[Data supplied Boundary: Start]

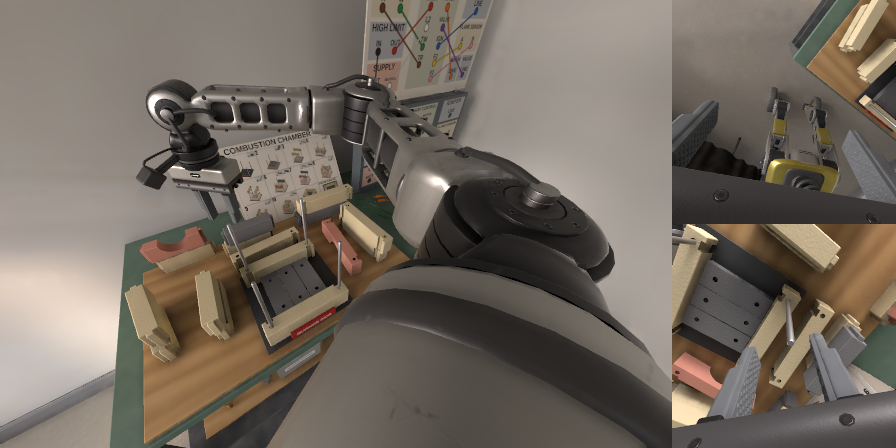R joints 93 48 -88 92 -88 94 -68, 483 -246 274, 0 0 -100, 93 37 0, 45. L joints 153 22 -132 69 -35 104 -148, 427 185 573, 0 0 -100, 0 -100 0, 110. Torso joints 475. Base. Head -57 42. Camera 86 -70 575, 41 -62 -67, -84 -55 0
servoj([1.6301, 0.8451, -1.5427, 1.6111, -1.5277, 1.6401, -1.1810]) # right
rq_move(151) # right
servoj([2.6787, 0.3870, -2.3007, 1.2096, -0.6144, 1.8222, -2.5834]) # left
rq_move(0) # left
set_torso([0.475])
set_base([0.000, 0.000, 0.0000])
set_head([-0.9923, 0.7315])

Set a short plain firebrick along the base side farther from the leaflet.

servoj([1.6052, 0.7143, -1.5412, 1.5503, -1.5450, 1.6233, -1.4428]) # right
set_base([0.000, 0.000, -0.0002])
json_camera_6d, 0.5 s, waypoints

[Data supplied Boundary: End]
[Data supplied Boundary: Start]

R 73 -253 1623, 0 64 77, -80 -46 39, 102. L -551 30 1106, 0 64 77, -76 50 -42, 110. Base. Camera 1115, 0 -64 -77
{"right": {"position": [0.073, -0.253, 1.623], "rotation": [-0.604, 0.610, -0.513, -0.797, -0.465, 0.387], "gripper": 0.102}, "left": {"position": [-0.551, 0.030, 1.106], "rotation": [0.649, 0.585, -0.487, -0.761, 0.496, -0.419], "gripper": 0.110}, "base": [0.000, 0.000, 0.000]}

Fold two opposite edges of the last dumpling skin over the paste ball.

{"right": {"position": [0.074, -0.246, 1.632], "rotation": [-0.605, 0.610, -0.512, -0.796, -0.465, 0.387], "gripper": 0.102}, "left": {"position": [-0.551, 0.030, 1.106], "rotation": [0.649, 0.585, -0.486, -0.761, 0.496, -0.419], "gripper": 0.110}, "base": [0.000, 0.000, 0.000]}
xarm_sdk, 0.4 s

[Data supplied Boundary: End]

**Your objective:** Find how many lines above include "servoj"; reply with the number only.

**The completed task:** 3